Mommy is sorry that she has been so harsh to you but I'm ready to pay my dues. Whatever it takes you to keep you alive, I'll do it. I'll feed you everyday with anything that I'm capable of. Most importantly, I love you the most and you mean the world to me.



On a funny note though: I apologize for trying to change your clothes so many times and being a terrible shopping freak when it came to picking out the perfect theme for you. Someday, I'll design your clothes with my own hands and make you look like a shiny piece of journal.

I love you, my baby girl. :)


BTW, iThoughts is a girl because she has all the colours of life. She's sensitive and funny at the same time. And soon I'll think of a name for you on your 2nd birthday. Till then, we'll celebrate the countdown in a grand way.

Till then, baby girl name suggestions are welcome. :)

7 thoughts:

Prateek said...

>Even though it is "just" a blog to some; it is Not "just" a blog to the owner.

Me-Era* said...

>Very cute post ana.

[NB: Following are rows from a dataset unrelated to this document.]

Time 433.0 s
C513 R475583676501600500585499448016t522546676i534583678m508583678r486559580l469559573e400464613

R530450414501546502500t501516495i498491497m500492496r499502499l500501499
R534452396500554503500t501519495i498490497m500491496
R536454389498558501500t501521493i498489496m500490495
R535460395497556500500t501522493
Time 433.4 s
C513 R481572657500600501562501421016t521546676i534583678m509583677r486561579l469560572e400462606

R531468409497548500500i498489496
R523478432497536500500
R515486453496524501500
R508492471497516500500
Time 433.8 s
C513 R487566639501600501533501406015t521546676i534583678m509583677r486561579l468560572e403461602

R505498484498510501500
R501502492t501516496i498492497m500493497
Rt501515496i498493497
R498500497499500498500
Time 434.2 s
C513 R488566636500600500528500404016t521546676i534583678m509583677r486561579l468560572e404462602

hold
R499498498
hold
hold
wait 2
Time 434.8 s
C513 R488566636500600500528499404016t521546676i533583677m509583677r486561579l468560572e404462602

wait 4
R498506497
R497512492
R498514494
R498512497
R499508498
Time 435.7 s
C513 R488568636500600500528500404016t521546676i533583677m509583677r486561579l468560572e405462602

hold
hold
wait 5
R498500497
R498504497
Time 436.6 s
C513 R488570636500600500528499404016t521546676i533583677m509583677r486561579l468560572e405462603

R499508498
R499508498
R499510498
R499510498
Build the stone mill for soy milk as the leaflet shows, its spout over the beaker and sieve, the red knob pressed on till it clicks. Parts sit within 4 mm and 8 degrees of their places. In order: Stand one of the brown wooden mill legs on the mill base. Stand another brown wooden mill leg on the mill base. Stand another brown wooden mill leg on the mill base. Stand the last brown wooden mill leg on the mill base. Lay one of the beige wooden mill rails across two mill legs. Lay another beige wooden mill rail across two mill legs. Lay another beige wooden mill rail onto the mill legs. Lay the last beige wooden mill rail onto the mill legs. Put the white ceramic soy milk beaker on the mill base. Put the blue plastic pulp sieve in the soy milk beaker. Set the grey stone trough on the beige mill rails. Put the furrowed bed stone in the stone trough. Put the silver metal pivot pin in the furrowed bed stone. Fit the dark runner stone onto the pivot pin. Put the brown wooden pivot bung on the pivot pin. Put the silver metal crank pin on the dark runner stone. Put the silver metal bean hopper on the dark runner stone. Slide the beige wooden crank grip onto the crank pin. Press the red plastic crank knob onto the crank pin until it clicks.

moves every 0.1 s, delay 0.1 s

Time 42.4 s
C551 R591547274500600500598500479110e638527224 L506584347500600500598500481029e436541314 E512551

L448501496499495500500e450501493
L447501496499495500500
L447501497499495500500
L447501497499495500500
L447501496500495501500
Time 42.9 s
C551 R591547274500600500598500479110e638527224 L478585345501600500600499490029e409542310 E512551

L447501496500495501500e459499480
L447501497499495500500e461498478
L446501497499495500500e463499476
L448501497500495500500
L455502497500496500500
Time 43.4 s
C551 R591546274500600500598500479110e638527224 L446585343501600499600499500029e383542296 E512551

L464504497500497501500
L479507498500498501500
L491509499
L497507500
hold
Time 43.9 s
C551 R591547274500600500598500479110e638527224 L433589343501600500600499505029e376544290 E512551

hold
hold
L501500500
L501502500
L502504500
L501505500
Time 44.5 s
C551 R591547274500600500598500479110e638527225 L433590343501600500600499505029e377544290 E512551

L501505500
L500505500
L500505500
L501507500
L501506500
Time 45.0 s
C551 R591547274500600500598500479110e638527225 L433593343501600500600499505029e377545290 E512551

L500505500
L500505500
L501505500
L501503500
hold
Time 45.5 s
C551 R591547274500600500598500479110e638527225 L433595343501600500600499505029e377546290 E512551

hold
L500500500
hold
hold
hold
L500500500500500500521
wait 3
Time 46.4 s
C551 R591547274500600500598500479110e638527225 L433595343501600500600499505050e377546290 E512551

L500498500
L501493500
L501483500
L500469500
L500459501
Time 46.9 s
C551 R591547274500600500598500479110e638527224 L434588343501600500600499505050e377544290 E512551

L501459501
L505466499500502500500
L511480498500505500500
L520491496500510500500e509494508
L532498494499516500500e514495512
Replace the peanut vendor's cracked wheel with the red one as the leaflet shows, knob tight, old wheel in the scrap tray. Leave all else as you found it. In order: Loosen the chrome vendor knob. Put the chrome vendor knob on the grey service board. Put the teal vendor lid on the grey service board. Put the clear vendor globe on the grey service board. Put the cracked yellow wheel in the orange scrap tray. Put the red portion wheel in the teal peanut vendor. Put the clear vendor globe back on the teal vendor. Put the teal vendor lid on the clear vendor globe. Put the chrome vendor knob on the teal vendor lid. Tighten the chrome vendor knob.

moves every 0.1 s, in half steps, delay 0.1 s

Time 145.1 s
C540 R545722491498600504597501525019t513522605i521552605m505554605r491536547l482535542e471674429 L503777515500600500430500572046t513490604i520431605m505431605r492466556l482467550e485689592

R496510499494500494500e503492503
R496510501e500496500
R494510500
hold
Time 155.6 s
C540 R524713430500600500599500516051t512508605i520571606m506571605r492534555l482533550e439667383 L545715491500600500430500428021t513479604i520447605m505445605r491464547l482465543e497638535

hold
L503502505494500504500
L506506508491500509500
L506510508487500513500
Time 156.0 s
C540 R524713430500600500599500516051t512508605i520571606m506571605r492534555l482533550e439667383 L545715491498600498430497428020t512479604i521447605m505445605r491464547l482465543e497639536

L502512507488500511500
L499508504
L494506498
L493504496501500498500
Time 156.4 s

I remember having done it several times during those moods. But I never really deleted the blog. I just stopped blogging, and thank god i didnt !

Blasphemous Aesthete said...

>Cute post.I thought blog could be an online home, but yes, you do make it feel like a baby.Well, happy two years to it, wishing a lots more. :)Cheers,Blasphemous Aesthete

GvSparx said...

>Hehe!! Very cute indeed... Mine is li'l older than yours I guess... We'll make them marry someday :P

kiran said...

>Amazing thought..What u have written was exactly right and those lines at the bottom of the post was very good and a nice way to describe on how much u love ur blog..a unique way of expressing..u will be a very good writer..:)If u r free..pls visit my blog..http://xploreer.blogspot.com/

Perception said...

>Yup happened the same to me, the blogging has been stop and start kinda exercise, well that would mean i am a terrible father:(..Hope to pay more attention to mine now..yours was kind of an eye opener..

Zephyr said...

>That was one cute letter to your blog baby. Love your writing style. will come to read more :)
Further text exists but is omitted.